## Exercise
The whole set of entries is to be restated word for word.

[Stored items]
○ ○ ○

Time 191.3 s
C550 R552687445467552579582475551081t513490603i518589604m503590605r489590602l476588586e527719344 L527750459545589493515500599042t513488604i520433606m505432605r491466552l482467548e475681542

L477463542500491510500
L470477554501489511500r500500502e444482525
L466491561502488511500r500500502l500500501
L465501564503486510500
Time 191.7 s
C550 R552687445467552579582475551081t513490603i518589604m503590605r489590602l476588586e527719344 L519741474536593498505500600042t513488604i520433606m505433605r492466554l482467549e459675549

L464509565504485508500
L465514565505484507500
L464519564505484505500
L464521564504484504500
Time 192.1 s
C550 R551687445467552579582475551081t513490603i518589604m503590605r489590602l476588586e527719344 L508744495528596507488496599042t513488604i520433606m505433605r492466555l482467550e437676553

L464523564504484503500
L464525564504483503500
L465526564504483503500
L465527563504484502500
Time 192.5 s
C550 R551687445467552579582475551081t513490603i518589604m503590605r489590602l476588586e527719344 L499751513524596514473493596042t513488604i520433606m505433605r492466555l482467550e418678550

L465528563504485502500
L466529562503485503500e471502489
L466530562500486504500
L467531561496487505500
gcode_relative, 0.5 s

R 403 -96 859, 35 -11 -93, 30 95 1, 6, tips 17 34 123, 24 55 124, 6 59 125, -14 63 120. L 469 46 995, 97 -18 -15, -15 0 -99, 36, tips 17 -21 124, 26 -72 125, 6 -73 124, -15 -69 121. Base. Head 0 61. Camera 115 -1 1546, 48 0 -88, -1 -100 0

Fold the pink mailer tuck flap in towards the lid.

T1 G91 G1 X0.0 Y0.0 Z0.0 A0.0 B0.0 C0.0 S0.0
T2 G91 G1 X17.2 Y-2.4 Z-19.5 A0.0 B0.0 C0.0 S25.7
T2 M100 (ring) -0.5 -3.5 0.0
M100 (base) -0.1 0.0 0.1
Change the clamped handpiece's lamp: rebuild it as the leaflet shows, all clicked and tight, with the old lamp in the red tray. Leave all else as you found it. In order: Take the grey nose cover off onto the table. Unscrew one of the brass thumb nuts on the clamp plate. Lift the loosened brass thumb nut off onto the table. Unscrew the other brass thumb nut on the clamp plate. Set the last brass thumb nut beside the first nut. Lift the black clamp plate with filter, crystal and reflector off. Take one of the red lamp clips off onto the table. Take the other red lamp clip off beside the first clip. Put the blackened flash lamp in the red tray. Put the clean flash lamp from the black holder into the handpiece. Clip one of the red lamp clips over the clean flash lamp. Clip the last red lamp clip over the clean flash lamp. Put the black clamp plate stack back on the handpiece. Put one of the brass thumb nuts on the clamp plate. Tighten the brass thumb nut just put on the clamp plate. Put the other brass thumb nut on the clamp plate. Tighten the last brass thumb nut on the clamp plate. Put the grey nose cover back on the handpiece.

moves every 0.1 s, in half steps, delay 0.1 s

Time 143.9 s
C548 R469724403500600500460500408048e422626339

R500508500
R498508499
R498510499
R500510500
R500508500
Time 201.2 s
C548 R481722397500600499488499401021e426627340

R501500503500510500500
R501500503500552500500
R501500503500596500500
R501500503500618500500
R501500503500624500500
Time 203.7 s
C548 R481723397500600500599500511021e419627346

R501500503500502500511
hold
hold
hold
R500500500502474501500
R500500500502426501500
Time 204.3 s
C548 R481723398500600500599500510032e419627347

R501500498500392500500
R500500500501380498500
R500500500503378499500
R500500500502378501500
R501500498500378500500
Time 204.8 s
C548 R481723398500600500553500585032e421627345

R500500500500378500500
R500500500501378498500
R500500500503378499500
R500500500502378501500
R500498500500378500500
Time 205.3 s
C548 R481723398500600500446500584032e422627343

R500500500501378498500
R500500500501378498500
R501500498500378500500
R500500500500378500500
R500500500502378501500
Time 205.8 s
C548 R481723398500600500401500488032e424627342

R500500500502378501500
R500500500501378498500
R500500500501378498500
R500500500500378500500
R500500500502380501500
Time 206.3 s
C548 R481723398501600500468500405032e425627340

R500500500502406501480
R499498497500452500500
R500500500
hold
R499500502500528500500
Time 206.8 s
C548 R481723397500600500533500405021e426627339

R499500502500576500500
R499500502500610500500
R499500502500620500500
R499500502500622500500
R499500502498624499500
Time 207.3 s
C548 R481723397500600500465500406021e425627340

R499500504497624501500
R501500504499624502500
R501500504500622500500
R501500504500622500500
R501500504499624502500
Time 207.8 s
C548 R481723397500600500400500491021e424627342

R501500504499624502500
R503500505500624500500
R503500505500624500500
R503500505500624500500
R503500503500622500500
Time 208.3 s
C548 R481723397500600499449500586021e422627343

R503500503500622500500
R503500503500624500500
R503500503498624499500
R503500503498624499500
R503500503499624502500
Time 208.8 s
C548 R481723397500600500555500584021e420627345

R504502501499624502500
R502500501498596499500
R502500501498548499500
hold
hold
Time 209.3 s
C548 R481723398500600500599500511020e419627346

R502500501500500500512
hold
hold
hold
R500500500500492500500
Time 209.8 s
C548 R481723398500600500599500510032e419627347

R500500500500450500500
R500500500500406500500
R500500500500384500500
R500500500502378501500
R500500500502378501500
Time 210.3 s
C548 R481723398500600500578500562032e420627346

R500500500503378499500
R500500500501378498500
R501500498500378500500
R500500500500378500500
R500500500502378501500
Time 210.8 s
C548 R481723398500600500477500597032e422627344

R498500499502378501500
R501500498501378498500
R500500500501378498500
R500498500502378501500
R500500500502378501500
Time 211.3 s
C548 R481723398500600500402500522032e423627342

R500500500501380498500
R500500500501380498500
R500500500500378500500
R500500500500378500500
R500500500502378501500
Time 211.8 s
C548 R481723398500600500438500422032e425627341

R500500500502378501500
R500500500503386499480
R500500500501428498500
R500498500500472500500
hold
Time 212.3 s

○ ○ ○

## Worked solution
Time 191.3 s
C550 R552687445467552579582475551081t513490603i518589604m503590605r489590602l476588586e527719344 L527750459545589493515500599042t513488604i520433606m505432605r491466552l482467548e475681542

L477463542500491510500
L470477554501489511500r500500502e444482525
L466491561502488511500r500500502l500500501
L465501564503486510500
Time 191.7 s
C550 R552687445467552579582475551081t513490603i518589604m503590605r489590602l476588586e527719344 L519741474536593498505500600042t513488604i520433606m505433605r492466554l482467549e459675549

L464509565504485508500
L465514565505484507500
L464519564505484505500
L464521564504484504500
Time 192.1 s
C550 R551687445467552579582475551081t513490603i518589604m503590605r489590602l476588586e527719344 L508744495528596507488496599042t513488604i520433606m505433605r492466555l482467550e437676553

L464523564504484503500
L464525564504483503500
L465526564504483503500
L465527563504484502500
Time 192.5 s
C550 R551687445467552579582475551081t513490603i518589604m503590605r489590602l476588586e527719344 L499751513524596514473493596042t513488604i520433606m505433605r492466555l482467550e418678550

L465528563504485502500
L466529562503485503500e471502489
L466530562500486504500
L467531561496487505500
gcode_relative, 0.5 s

R 403 -96 859, 35 -11 -93, 30 95 1, 6, tips 17 34 123, 24 55 124, 6 59 125, -14 63 120. L 469 46 995, 97 -18 -15, -15 0 -99, 36, tips 17 -21 124, 26 -72 125, 6 -73 124, -15 -69 121. Base. Head 0 61. Camera 115 -1 1546, 48 0 -88, -1 -100 0

Fold the pink mailer tuck flap in towards the lid.

T1 G91 G1 X0.0 Y0.0 Z0.0 A0.0 B0.0 C0.0 S0.0
T2 G91 G1 X17.2 Y-2.4 Z-19.5 A0.0 B0.0 C0.0 S25.7
T2 M100 (ring) -0.5 -3.5 0.0
M100 (base) -0.1 0.0 0.1
Change the clamped handpiece's lamp: rebuild it as the leaflet shows, all clicked and tight, with the old lamp in the red tray. Leave all else as you found it. In order: Take the grey nose cover off onto the table. Unscrew one of the brass thumb nuts on the clamp plate. Lift the loosened brass thumb nut off onto the table. Unscrew the other brass thumb nut on the clamp plate. Set the last brass thumb nut beside the first nut. Lift the black clamp plate with filter, crystal and reflector off. Take one of the red lamp clips off onto the table. Take the other red lamp clip off beside the first clip. Put the blackened flash lamp in the red tray. Put the clean flash lamp from the black holder into the handpiece. Clip one of the red lamp clips over the clean flash lamp. Clip the last red lamp clip over the clean flash lamp. Put the black clamp plate stack back on the handpiece. Put one of the brass thumb nuts on the clamp plate. Tighten the brass thumb nut just put on the clamp plate. Put the other brass thumb nut on the clamp plate. Tighten the last brass thumb nut on the clamp plate. Put the grey nose cover back on the handpiece.

moves every 0.1 s, in half steps, delay 0.1 s

Time 143.9 s
C548 R469724403500600500460500408048e422626339

R500508500
R498508499
R498510499
R500510500
R500508500
Time 201.2 s
C548 R481722397500600499488499401021e426627340

R501500503500510500500
R501500503500552500500
R501500503500596500500
R501500503500618500500
R501500503500624500500
Time 203.7 s
C548 R481723397500600500599500511021e419627346

R501500503500502500511
hold
hold
hold
R500500500502474501500
R500500500502426501500
Time 204.3 s
C548 R481723398500600500599500510032e419627347

R501500498500392500500
R500500500501380498500
R500500500503378499500
R500500500502378501500
R501500498500378500500
Time 204.8 s
C548 R481723398500600500553500585032e421627345

R500500500500378500500
R500500500501378498500
R500500500503378499500
R500500500502378501500
R500498500500378500500
Time 205.3 s
C548 R481723398500600500446500584032e422627343

R500500500501378498500
R500500500501378498500
R501500498500378500500
R500500500500378500500
R500500500502378501500
Time 205.8 s
C548 R481723398500600500401500488032e424627342

R500500500502378501500
R500500500501378498500
R500500500501378498500
R500500500500378500500
R500500500502380501500
Time 206.3 s
C548 R481723398501600500468500405032e425627340

R500500500502406501480
R499498497500452500500
R500500500
hold
R499500502500528500500
Time 206.8 s
C548 R481723397500600500533500405021e426627339

R499500502500576500500
R499500502500610500500
R499500502500620500500
R499500502500622500500
R499500502498624499500
Time 207.3 s
C548 R481723397500600500465500406021e425627340

R499500504497624501500
R501500504499624502500
R501500504500622500500
R501500504500622500500
R501500504499624502500
Time 207.8 s
C548 R481723397500600500400500491021e424627342

R501500504499624502500
R503500505500624500500
R503500505500624500500
R503500505500624500500
R503500503500622500500
Time 208.3 s
C548 R481723397500600499449500586021e422627343

R503500503500622500500
R503500503500624500500
R503500503498624499500
R503500503498624499500
R503500503499624502500
Time 208.8 s
C548 R481723397500600500555500584021e420627345

R504502501499624502500
R502500501498596499500
R502500501498548499500
hold
hold
Time 209.3 s
C548 R481723398500600500599500511020e419627346

R502500501500500500512
hold
hold
hold
R500500500500492500500
Time 209.8 s
C548 R481723398500600500599500510032e419627347

R500500500500450500500
R500500500500406500500
R500500500500384500500
R500500500502378501500
R500500500502378501500
Time 210.3 s
C548 R481723398500600500578500562032e420627346

R500500500503378499500
R500500500501378498500
R501500498500378500500
R500500500500378500500
R500500500502378501500
Time 210.8 s
C548 R481723398500600500477500597032e422627344

R498500499502378501500
R501500498501378498500
R500500500501378498500
R500498500502378501500
R500500500502378501500
Time 211.3 s
C548 R481723398500600500402500522032e423627342

R500500500501380498500
R500500500501380498500
R500500500500378500500
R500500500500378500500
R500500500502378501500
Time 211.8 s
C548 R481723398500600500438500422032e425627341

R500500500502378501500
R500500500503386499480
R500500500501428498500
R500498500500472500500
hold
Time 212.3 s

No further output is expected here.